Retailers are getting better at optimizing the relationship between where they stock merchandise and where customers are likely to order it.

It’s not easy. When Amazon tried to shorten Prime shipping times to one day from two, it wasn’t prepared for the ways getting inventory close to customers would strain its warehousing and logistics network. It ended up spending billions of dollars more than it had planned on transportation.

When there’s no warehouse near a consumer, or when a nearby warehouse has only some of the items ordered, package routes get weird. Ever order five items online and get them in three boxes over several days?
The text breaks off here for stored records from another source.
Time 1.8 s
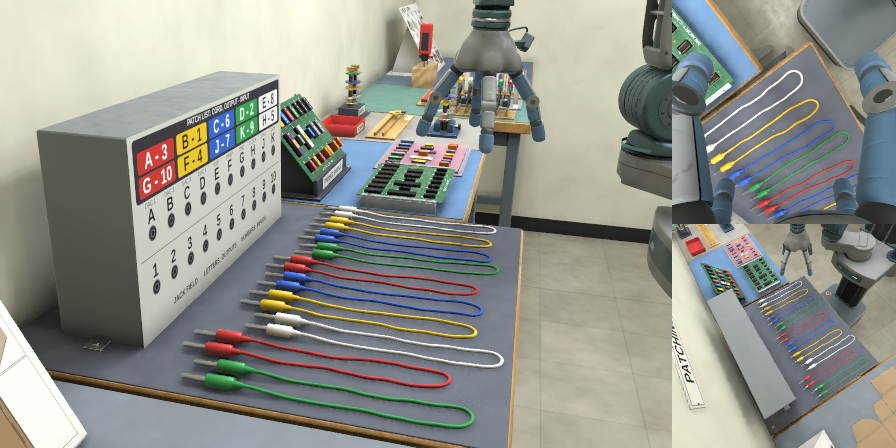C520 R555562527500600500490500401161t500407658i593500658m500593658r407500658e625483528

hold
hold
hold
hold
They probably came from three warehouses. 

That messiness — and the shuffling of inventory between warehouses needed to clean it up — is one more reason the number of large trucks in the US rose 14% from 2016 to 2019, as it did according to the latest data available from the Federal Motor Carrier Safety Administration.

And those trucks are spending more time on smaller roads. “We’re taking things into neighborhoods that we used to just take to stores,” Goodchild said.

The emphasis on speed in e-commerce makes it harder to deliver the efficiency from traditional retail, where shipments are done in bulk and trucks are filled. And that creates a need for more wheels on the road. “You need more vehicles because you can’t fill them when you’re trying to deliver for speed,” Goodchild said. 

Even with all those extra vehicles, it’s tough to compare the emissions generated by online orders with those of in-store shopping. As vehicles electrify and logistics strategies evolve, the math keeps changing. 

E-commerce returns are another complicating factor. Nobody has really figured out how to handle them efficiently, so some returned goods still end up in waste streams.

Then there’s cardboard, which one MIT study published last year estimated was responsible for 45% of emissions in e-commerce. The industry went into overdrive in the first year of the pandemic, including by adding recycling capacity to contend with the boom, with an estimated 7.8 million tons of cardboard used in 2021 alone, according to Bloomberg and Circular Ventures.

Even as it slows, the online-shopping surge that started in 2020 has permanently changed the way some consumers shop, and warehouses and the supply chain will continue to try to catch up.

The mess of overlapping networks that bring our dog food to our doorsteps is always evolving in search of greater efficiency. But the one thing it can’t do is slow down. E-commerce will keep on growing.

After all, even those who hate delivering dog chow see the appeal of having someone else do the schlepping. When Ulricksen’s pups run low on food, the UPS driver’s wife goes online and orders some more.

“You can ask any of these drivers,” Ulricksen said. “They’ll say it sucks — it hurts my back. They still order it online for themselves.”